About Avis Budget Group
    Provides car and truck rentals, car sharing, and ancillary products and services to businesses and consumers in the Americas, Europe, the Middle East and Africa, Asia, and Australasia.
What are the underlying business or industry changes driving this perspective?
  • The launch and rapid scaling of Avis First, a premium rental offering, could be fueling expectations of significant revenue and margin expansion, as investors anticipate a sustained uplift in average revenue per day (RPD) and market share capture from price-insensitive travelers; this optimism may not fully account for competitive responses or changing customer preferences, increasing the risk that future revenue and net margin improvements fall short of current valuations.
  • The partnership with Waymo and stated ambitions to become a core fleet and asset manager for autonomous vehicles is stoking future growth narratives, with investors projecting Avis will capture a sizable share of vehicle miles traveled (VMT) in the autonomous mobility ecosystem, leading to long-term revenue and free cash flow expansion that may not be realized if AV adoption or partnership economics disappoint.
  • Current enthusiasm for digital transformation and technology-enabled fleet management (including data-driven pricing and concierge experiences) may be leading the market to overestimate sustainable margin improvements, given execution risks, potential capital intensity, and the pace of competitive digital disruption, all of which could pressure net margins if cost or adoption targets are missed.
  • The market may be overlooking long-term headwinds from shifting mobility habits, such as ride-hailing, micro-mobility, and reduced car ownership in urban centers, which could structurally cap rental volume growth and limit upside to both top-line and earnings if alternative mobility solutions continue to gain traction.
  • The stock could be pricing in industry-wide premiumization and differentiated service trends as if they will structurally expand the total addressable market (TAM) and margins for Avis, without sufficiently factoring in potential margin compression or price competition as rivals launch competing premium offerings, creating downside risk to long-term profit expectations.
Avis Budget Group Earnings and Revenue Growth

Avis Budget Group Future Earnings and Revenue Growth

Assumptions

How have these above catalysts been quantified?

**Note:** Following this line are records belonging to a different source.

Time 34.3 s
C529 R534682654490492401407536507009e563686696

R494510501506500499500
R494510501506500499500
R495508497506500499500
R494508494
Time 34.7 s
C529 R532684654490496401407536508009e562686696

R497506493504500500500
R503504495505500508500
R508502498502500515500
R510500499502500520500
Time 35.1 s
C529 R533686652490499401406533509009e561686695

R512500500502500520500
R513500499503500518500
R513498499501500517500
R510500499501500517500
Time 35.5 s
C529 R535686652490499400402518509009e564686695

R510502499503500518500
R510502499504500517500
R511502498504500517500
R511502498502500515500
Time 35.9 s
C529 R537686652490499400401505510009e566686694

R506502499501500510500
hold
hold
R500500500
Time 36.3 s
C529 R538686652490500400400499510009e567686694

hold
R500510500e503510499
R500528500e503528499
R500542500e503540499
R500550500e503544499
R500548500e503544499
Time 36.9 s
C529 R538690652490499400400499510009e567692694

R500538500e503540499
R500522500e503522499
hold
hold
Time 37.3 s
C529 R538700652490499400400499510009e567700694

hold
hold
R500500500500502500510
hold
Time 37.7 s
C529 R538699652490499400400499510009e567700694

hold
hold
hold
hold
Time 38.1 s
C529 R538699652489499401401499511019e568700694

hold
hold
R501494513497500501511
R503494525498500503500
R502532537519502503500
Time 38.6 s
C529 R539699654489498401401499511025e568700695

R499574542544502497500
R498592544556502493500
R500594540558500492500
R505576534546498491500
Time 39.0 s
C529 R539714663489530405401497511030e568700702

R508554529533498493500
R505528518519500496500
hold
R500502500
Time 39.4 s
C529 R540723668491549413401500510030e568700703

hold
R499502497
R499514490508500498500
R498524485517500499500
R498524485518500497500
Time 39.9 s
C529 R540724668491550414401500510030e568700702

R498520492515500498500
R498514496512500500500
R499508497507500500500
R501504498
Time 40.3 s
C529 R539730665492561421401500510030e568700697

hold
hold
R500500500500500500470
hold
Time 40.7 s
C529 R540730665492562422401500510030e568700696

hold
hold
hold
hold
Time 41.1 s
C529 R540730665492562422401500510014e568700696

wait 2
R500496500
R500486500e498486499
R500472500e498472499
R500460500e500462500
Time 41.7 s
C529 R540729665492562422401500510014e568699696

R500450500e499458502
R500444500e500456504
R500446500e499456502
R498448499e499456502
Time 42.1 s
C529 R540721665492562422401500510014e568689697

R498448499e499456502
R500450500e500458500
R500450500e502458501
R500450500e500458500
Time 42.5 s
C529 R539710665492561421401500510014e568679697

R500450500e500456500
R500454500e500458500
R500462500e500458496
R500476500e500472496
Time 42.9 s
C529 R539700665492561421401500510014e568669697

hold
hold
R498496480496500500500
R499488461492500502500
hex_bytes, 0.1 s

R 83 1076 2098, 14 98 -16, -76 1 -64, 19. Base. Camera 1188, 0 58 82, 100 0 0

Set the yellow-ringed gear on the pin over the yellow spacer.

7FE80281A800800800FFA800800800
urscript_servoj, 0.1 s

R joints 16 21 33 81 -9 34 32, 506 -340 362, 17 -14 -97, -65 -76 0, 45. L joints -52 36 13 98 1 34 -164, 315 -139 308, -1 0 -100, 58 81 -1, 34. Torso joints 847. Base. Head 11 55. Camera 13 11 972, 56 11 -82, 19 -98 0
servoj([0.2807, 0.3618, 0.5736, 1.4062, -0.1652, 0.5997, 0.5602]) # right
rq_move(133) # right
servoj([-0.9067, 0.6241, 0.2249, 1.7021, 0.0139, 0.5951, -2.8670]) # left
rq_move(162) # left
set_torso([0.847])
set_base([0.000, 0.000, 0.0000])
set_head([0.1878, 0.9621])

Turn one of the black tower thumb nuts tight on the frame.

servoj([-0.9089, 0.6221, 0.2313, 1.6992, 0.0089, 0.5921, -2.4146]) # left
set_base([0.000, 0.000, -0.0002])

  • Analysts are assuming Avis Budget Group's revenue will grow by 2.1% annually over the next 3 years.
  • Analysts assume that profit margins will increase from -5.7% today to 5.1% in 3 years time.
  • Analysts expect earnings to reach $638.8 million (and earnings per share of $9.14) by about June 2029, up from -$667.0 million today.
  • In order for the above numbers to justify the price target of the analysts, the company would need to trade at a PE ratio of 10.1x on those 2029 earnings, up from -9.1x today. This future PE is lower than the current PE for the US Transportation industry at 41.8x.
  • Analysts expect the number of shares outstanding to grow by 0.37% per year for the next 3 years.
  • To value all of this in today's terms, we will use a discount rate of 12.46%, as per the Simply Wall St company report.

Risks

What could happen that would invalidate this narrative?
  • The launch of Avis First, a premium product offering, targets the structural industry shift toward premiumization seen in airlines and hotels, positioning Avis to capture higher-margin customers and raise average revenue per rental; this differentiation could lead to improved revenue growth and net margin expansion over the long term.
  • The recently announced partnership with Waymo (Google's autonomous vehicle division) leverages Avis's core competencies in mega fleet management, asset deployment, EV infrastructure, and global reach, allowing Avis to participate early in the burgeoning autonomous and electric vehicle (EV) mobility market; this positions Avis to potentially unlock new, rapidly growing revenue streams as the addressable mobility market expands.
  • The company is actively investing in technology upgrades and digital innovation-such as new operating systems, app-based customer experience, and advanced data analytics for fleet optimization-which enhances operational efficiency, boosts customer satisfaction, and provides the scaling foundation necessary to compete with ride-hailing and mobility platforms, supporting stronger long-term earnings.
  • Avis management highlighted a disciplined, free cash flow-focused approach to growth investments, using existing cash-generative core operations to seed new ventures; this lowers execution risk and supports the sustainability of net income and free cash flow, even as the company invests in structural growth.
  • Broader secular trends such as sustained growth in travel and tourism, urbanization (with declining personal car ownership), and the electrification of vehicle fleets support long-term demand for short-term mobility solutions and reinforce Avis's strategy to grow TAM, all of which could result in durable top-line expansion and margin enhancement over the next decade.

Valuation

How have all the factors above been brought together to estimate a fair value?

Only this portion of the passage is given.